Testimony filed by the State Corporation Commission staff on April 8 opened a slight possibility that the Commission could reject Dominion Energy Virginia’s proposed $10 billion wind project off Virginia Beach. It all depends on how the SCC decides to calculate the project’s levelized cost of energy (LCOE), the dollar cost of every megawatt hour of electricity it produces plus the transmission costs.
When the 2020 General Assembly adopted the Virginia Clean Economy Act and related legislation, it set a cap on that key LCOE measure, which is used to compare the costs of various methods of making electricity.
If the utility failed to stay under the cap, the SCC would have the authority to reject the proposal as imprudent and unreasonable. If the project remains below the cap, legislators mandated approval by the SCC, despite any other doubts about its prudence and without considering less expensive alternatives.
No party to the case so far has asked the SCC to reject the application, perhaps doubting that the two judges will thwart the utility’s plans absent an indisputable finding that the project exceeds the cost cap.
The cap set was $125 per megawatt hour, after deducting the value of the very large tax credits granted for wind projects under federal law. In the application it filed late last year to build the facility, it estimated the LCOE (after the tax credits) at about $83 per megawatt hour. But Katya Kuleshova of the SCC’s Division of Public Utility Regulation challenged several of the assumptions in her testimony and noted that if the assumptions prove wrong, that number rises substantially.
If a combination of the many assumptions – actual construction cost and schedule, energy output from the installed turbines, the assumed 30 years of operation – prove too optimistic, then the cost of energy can exceed that $125 per MWH target, she wrote. She also challenges Dominion’s failure to include $1.7 billion in future decommissioning costs, and questions whether at least some related energy storage batteries should have been included.
Unfortunately, most of the details of her analysis are based on data the utility has labeled as extremely sensitive or confidential, so her numbers are also either redacted or contained in sealed documents. The most important energy investment in Virginia’s history is being made with customers kept in the dark. Testimony from other witnesses is also riddled with redactions, and much of the May hearing will likely be behind closed doors.
Kuleshova also details the risks being imposed on Dominion’s 2.6 million Virginia ratepayers, again almost all of it hidden behind secrecy, pages and pages of inked-over text.
Dominion proposes to build 176 turbines, each capable of generating 14.7 megawatts of electricity, 27 miles off the coast of Virginia Beach. It hopes to start construction next year and be fully operational for 2027. The case has already built up a massive file of documents and exhibits. Public comments are being taken here until May 16.
If approved, the costs for the project will begin to appear on customer bills this September in a new stand-alone rate adjustment clause (RAC). It starts small but ramps up quickly during the construction process and should peak in 2027 to just over $14 for a residential customer using 1,000 kilowatt hours in a month.
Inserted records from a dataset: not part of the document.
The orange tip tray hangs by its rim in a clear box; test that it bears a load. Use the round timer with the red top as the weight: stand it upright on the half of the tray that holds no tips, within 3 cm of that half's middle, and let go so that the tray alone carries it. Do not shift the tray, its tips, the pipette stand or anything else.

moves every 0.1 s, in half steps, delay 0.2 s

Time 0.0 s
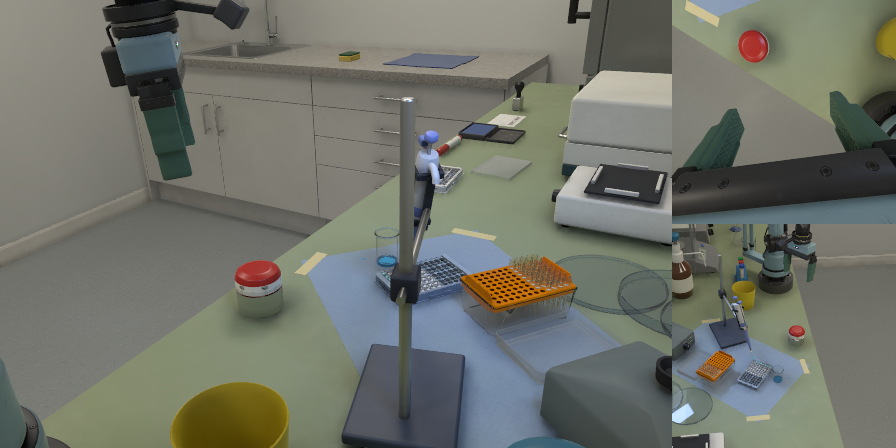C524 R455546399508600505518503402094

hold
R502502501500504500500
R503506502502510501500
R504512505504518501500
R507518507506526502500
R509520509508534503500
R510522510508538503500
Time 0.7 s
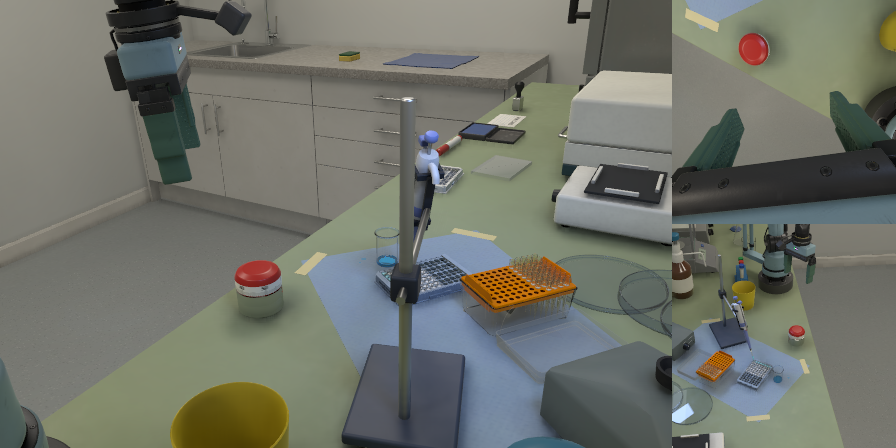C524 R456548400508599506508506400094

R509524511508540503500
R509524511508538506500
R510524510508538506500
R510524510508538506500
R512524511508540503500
This RAC will work differently, with customers credited for certain avoided costs. Thus after plant operation begins the bill charge may start to decline.
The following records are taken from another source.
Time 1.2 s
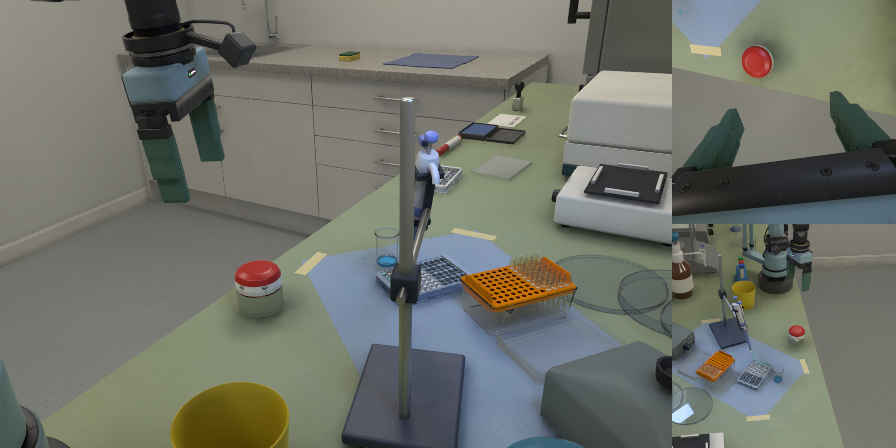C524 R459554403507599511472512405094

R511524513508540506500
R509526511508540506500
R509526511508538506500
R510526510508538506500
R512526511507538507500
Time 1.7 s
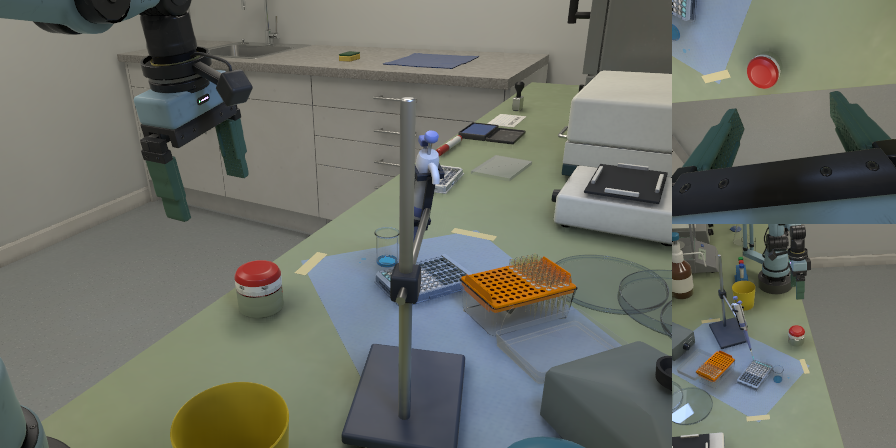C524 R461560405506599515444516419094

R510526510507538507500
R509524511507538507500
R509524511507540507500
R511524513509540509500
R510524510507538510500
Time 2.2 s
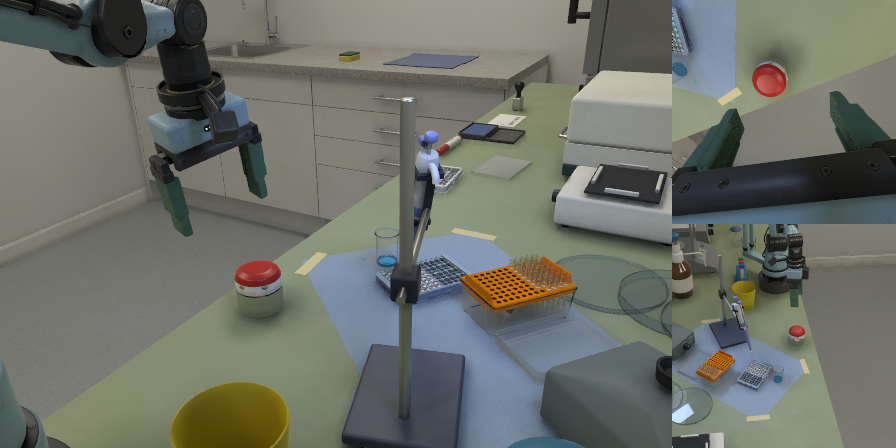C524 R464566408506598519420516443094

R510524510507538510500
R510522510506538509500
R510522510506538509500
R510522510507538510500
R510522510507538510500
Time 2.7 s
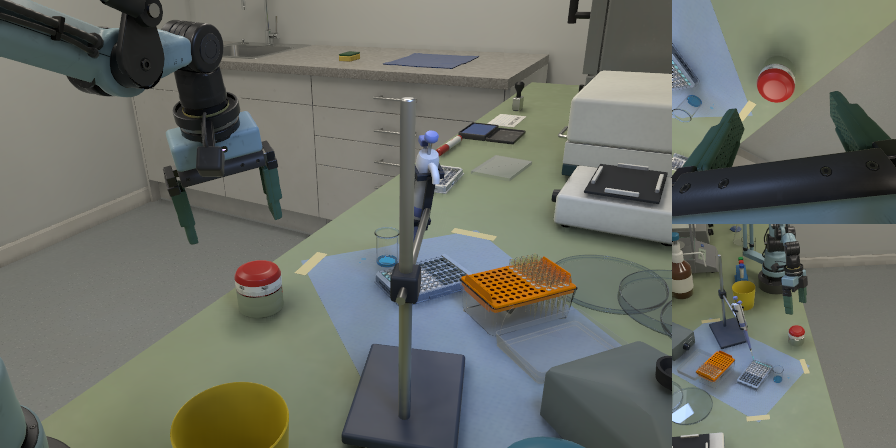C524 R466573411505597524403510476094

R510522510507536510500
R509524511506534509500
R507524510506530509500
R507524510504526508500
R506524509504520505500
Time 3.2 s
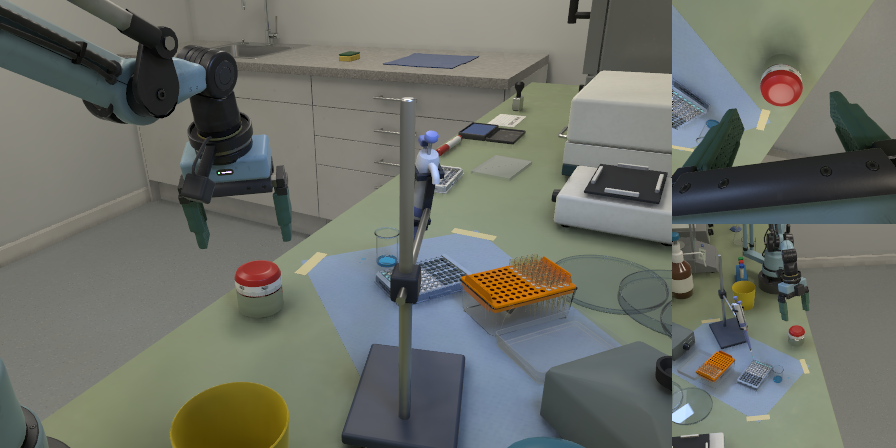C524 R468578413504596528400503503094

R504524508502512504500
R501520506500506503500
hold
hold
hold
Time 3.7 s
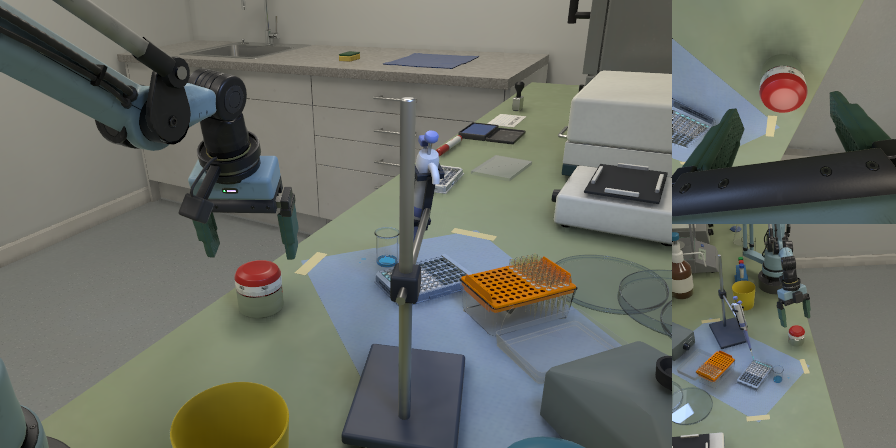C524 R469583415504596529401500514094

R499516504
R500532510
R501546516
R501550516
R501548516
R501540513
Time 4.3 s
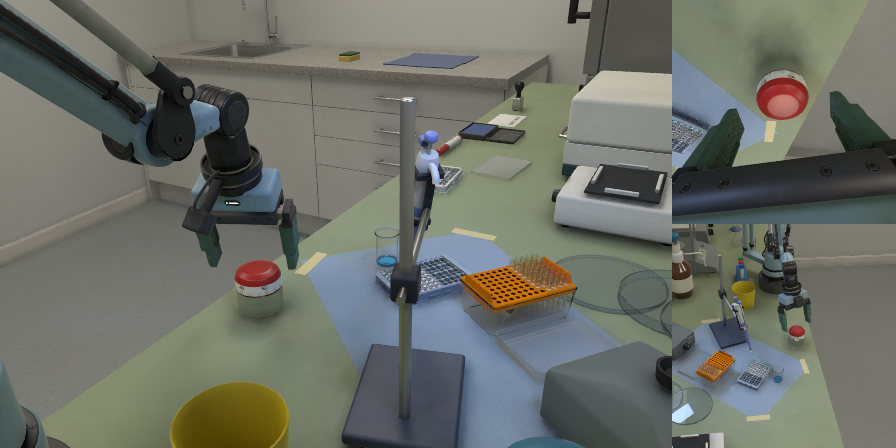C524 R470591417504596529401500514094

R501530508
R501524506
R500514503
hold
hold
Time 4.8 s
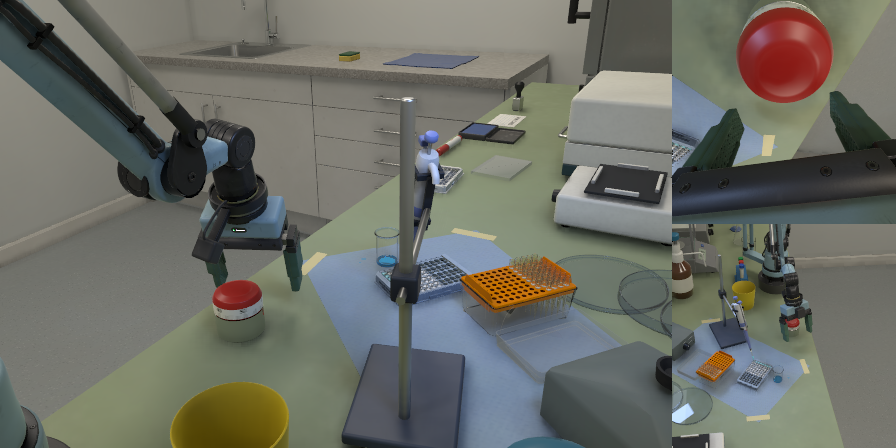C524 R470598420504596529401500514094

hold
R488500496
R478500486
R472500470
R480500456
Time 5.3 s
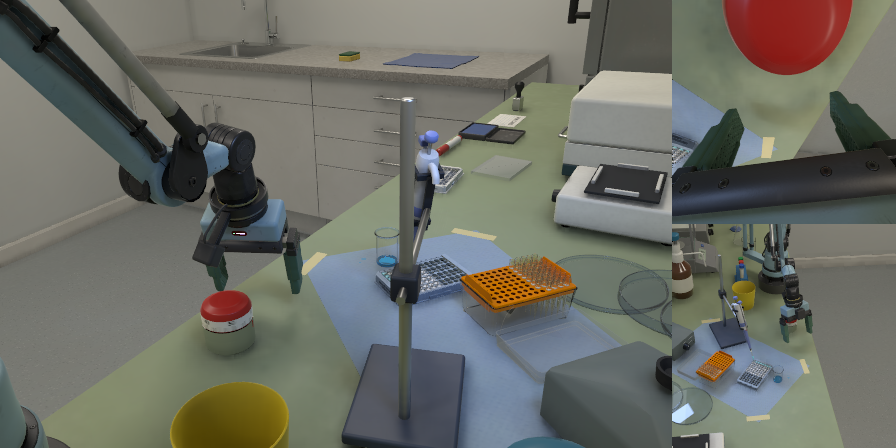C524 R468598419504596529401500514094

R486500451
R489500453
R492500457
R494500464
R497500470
President Joseph Biden has put the federal government on a crash course of offshore wind development on the Eastern Seaboard, with more lease areas expected to be claimed. Among all the projects so far, as testimony from the advocacy group Clean Virginia has detailed, Dominion’s is 1) the largest by far and 2) the only one that will be owned by a monopoly utility with its ratepayers directly providing the capital and profit and bearing great risk.
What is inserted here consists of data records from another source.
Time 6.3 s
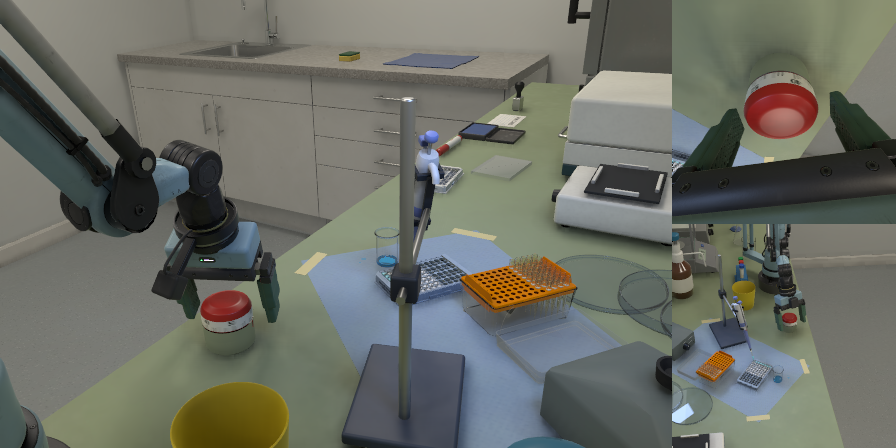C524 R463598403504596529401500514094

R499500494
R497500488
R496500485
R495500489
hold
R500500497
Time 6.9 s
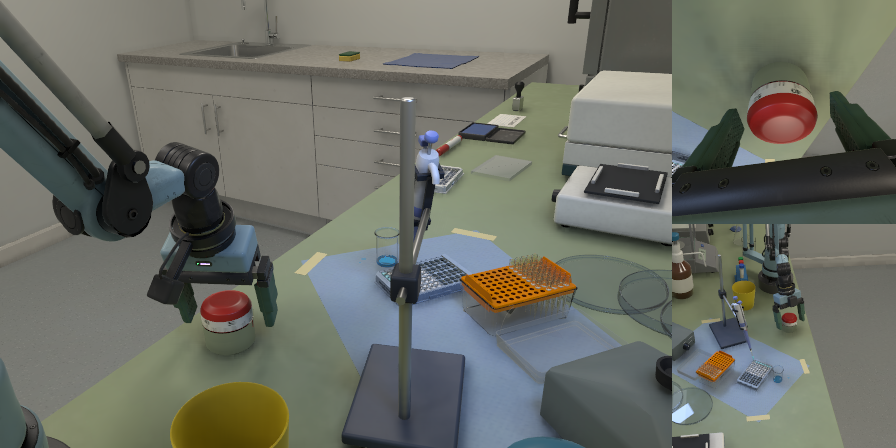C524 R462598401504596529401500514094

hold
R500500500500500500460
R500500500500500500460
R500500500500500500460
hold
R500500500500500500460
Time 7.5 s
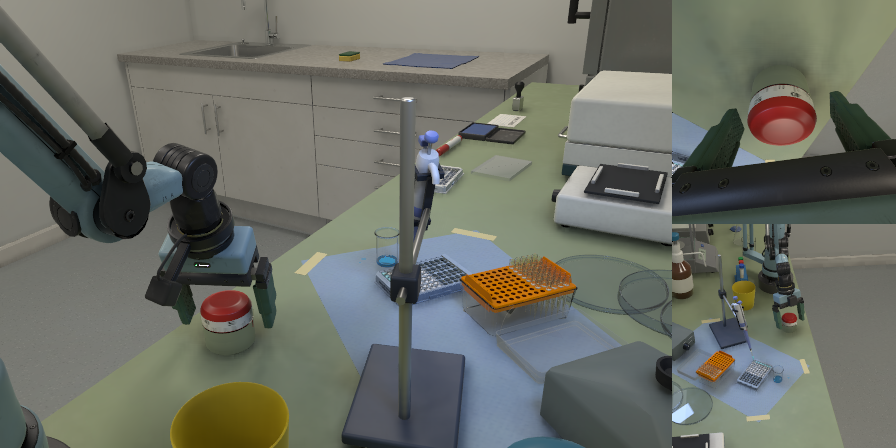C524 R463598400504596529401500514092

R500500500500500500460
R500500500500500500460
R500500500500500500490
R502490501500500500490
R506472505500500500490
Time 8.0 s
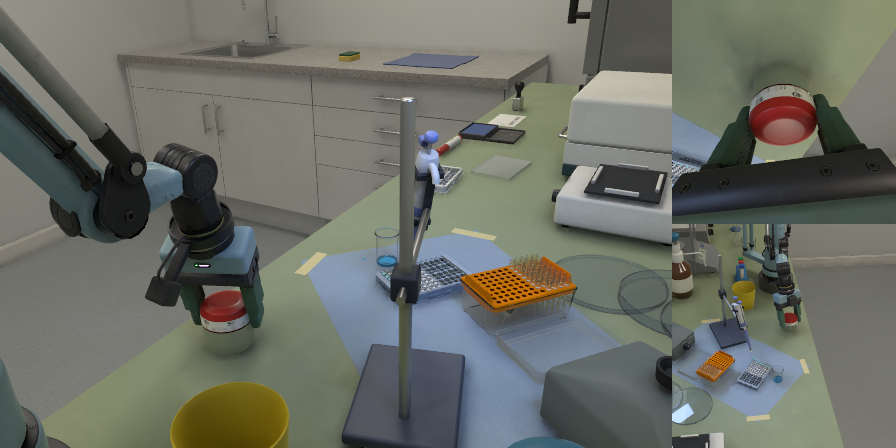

Every other project as of last year is owned by a third-party developer who will sell the power to a specific utility under a power purchase agreement or sell the related renewable energy credits to a state or utility. The Clean Virginia analysis does not provide evidence those are cheaper alternatives, but it becomes a fair question to ask. There is also (yet again) sealed testimony from that expert witness which may address that question.
The party to the case charged by law with representing Virginia’s consumers, Attorney General Jason Miyares (R), did not have his outside expert witness focus on the company’s calculation of levelized cost of energy. That testimony focused on how the project is not needed for its energy production, not really needed to meet emission reduction goals, and the company’s claims that the project is a net financial benefit to consumers is based on faulty assumptions.
Both the AG’s witness and the SCC staff go into detail arguing the claimed customer benefit (measured as net present value) is really negative, and substantially so. Like the calculation of levelized cost of energy, however, there is no firm guideline or agreed upon industry standard what to include and what to exclude in the formula. The two SCC judges (the 2022 Assembly failed to fill a vacancy) will decide.
Despite the finding that using different but still reasonable assumptions, the project might exceed its legislative cost target, the SCC staff did not recommend that the Commission reject the application. Neither did the Attorney General, the consumer’s representative at the table, despite his evidence that the project benefit numbers are wrong and lower cost approaches were ignored.
Attorney General Miyares, the SCC staff, and other parties have asked the SCC to impose a cost cap on the project, and to find some way to put the cost of any construction delays or overruns back on the utility. There are also solar projects previously approved where if the energy production, as measured by the capacity factor, falls too low consumers are protected from the downside cost.
Hearings are the next major step in the review, starting May 16.